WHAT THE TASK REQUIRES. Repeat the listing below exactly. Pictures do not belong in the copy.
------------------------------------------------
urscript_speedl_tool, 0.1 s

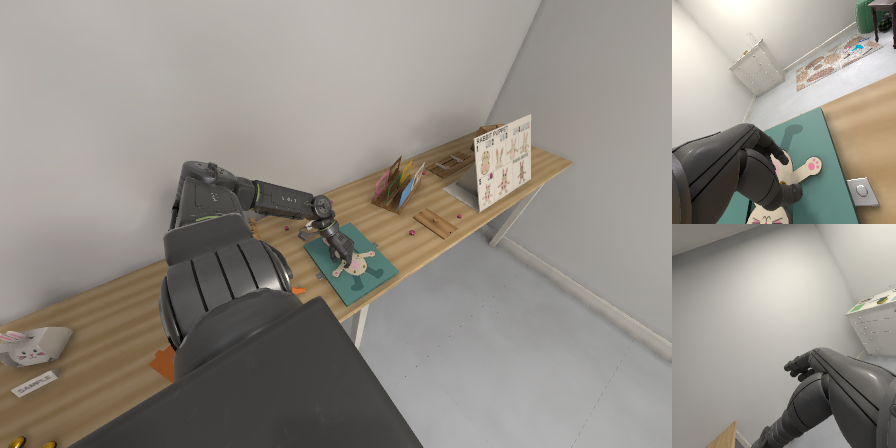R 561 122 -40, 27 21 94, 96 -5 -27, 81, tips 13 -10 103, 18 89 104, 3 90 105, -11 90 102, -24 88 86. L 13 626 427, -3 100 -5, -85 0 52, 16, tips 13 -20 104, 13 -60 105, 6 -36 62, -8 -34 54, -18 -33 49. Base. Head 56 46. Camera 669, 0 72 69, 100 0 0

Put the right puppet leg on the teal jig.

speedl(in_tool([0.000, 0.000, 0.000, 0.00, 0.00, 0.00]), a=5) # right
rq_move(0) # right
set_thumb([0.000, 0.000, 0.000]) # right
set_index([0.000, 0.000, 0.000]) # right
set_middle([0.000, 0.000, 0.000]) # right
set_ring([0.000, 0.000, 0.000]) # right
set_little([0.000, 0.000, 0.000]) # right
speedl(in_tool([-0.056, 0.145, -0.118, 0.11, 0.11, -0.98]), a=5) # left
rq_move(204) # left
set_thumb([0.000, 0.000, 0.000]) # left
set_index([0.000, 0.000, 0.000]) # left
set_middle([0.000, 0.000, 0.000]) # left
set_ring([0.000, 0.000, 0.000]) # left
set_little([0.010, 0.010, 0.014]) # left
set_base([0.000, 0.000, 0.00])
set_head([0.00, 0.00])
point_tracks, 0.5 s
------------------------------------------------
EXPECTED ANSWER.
urscript_speedl_tool, 0.1 s

R 561 122 -40, 27 21 94, 96 -5 -27, 81, tips 13 -10 103, 18 89 104, 3 90 105, -11 90 102, -24 88 86. L 13 626 427, -3 100 -5, -85 0 52, 16, tips 13 -20 104, 13 -60 105, 6 -36 62, -8 -34 54, -18 -33 49. Base. Head 56 46. Camera 669, 0 72 69, 100 0 0

Put the right puppet leg on the teal jig.

speedl(in_tool([0.000, 0.000, 0.000, 0.00, 0.00, 0.00]), a=5) # right
rq_move(0) # right
set_thumb([0.000, 0.000, 0.000]) # right
set_index([0.000, 0.000, 0.000]) # right
set_middle([0.000, 0.000, 0.000]) # right
set_ring([0.000, 0.000, 0.000]) # right
set_little([0.000, 0.000, 0.000]) # right
speedl(in_tool([-0.056, 0.145, -0.118, 0.11, 0.11, -0.98]), a=5) # left
rq_move(204) # left
set_thumb([0.000, 0.000, 0.000]) # left
set_index([0.000, 0.000, 0.000]) # left
set_middle([0.000, 0.000, 0.000]) # left
set_ring([0.000, 0.000, 0.000]) # left
set_little([0.010, 0.010, 0.014]) # left
set_base([0.000, 0.000, 0.00])
set_head([0.00, 0.00])
point_tracks, 0.5 s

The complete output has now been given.